As Video Large Language Models (VideoLLMs) are deployed globally, they require understanding of and grounding in the relevant cultural background. To properly assess these models' cultural awareness, adequate benchmarks are needed. We introduce VideoNorms, a benchmark of over 1000 (video clip, norm) pairs from US and Chinese cultures annotated with socio-cultural norms grounded in speech act theory, norm adherence and violations labels, and verbal and non-verbal evidence. To build VideoNorms, we use a human-AI collaboration framework, where a teacher model using theoretically-grounded prompting provides candidate annotations and a set of trained human experts validate and correct the annotations. We benchmark a variety of open-weight VideoLLMs on the new dataset which highlight several common trends: 1) models performs worse on norm violation than adherence; 2) models perform worse w.r.t Chinese culture compared to the US culture; 3) models have more difficulty in providing non-verbal evidence compared to verbal for the norm adhere/violation label and struggle to identify the exact norm corresponding to a speech-act; and 4) unlike humans, models perform worse in formal, non-humorous contexts.
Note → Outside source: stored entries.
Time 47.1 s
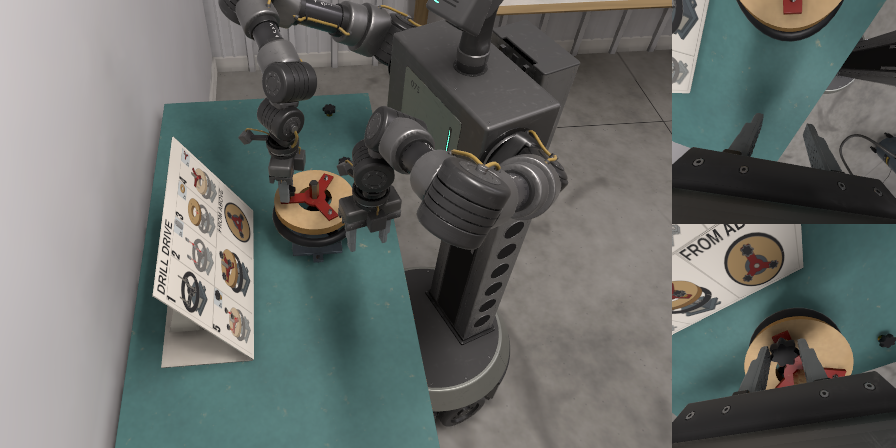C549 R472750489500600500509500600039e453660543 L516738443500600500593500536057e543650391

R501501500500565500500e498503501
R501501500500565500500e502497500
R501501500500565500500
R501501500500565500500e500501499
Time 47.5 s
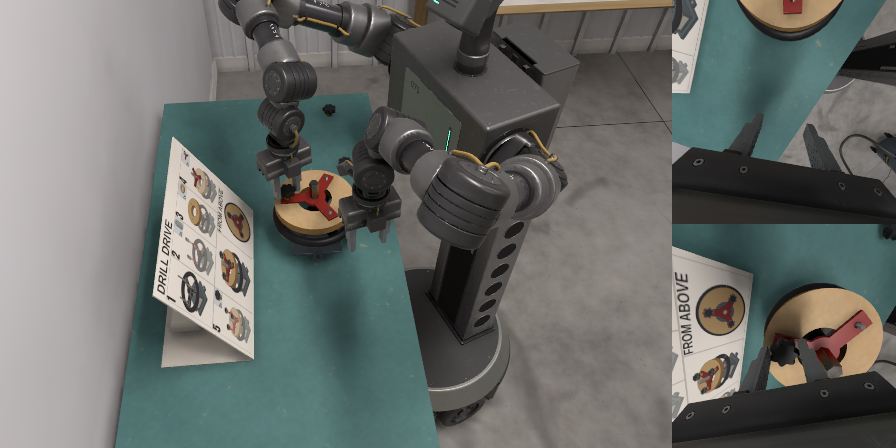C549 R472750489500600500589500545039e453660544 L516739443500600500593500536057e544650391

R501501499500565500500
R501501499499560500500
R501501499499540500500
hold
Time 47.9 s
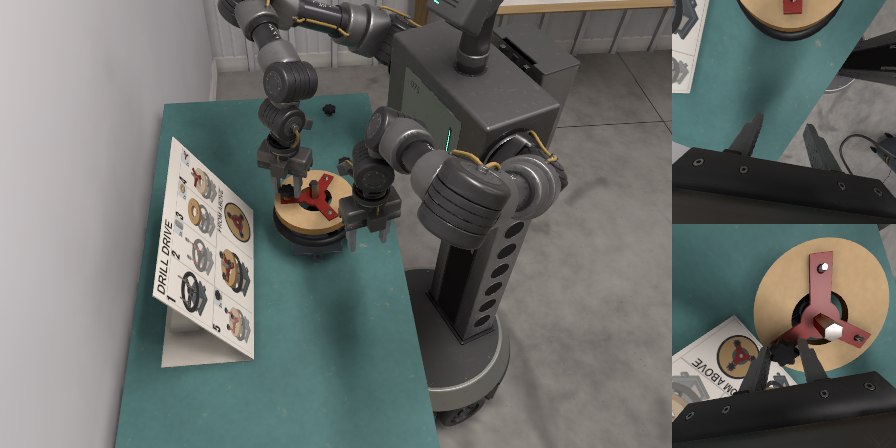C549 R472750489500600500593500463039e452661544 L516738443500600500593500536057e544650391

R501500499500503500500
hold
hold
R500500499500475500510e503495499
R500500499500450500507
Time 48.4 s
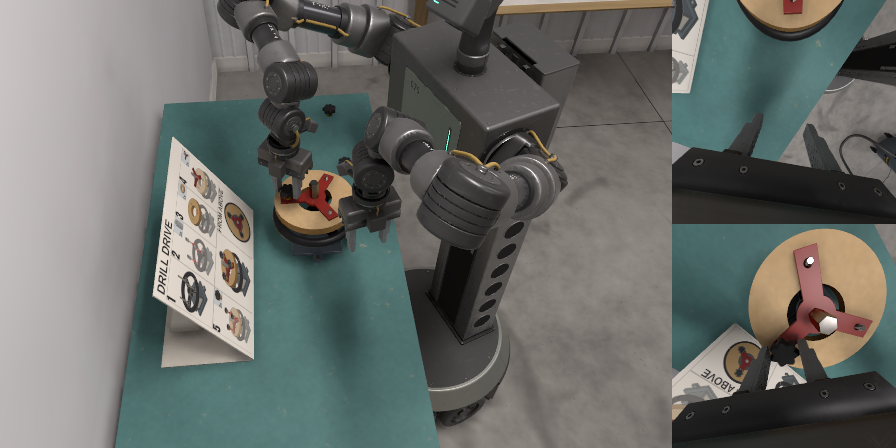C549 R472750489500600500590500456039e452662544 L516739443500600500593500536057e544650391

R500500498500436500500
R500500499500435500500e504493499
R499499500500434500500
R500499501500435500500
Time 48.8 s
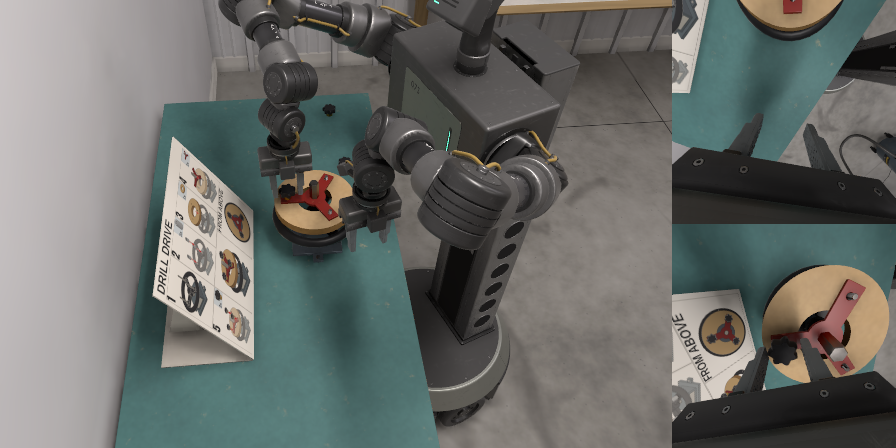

Our findings emphasize the need for culturally-grounded video language model training - a gap our benchmark and framework begin to address.

Paper Structure

This paper contains 38 sections, 5 figures, 8 tables.

Figures (5)

  • Figure 1: VideoNorms Dataset Construction: left panel shows teacher VideoLLM generations using speech act theory prompting; right panel shows the expert annotator editing process.
  • Figure 2: Examples of Gemini-generated normative behavior annotations and corresponding human refinements for US (left) and Chinese (right) shows, as recorded through the annotation interface.
  • Figure 3: F1 score distributions with 95% CIs by norm category for the US, for Tasks 1, 2 (non-verbal), 3.
  • Figure 4: Detailed instructions provided on the first page of the user interface. The page is cut into 5 screenshots, from left to right, in this figure.
  • Figure 5: User Interface shown to annotators. It comprises of a 15 second clip with an option to edit the predicted norm from Teacher model.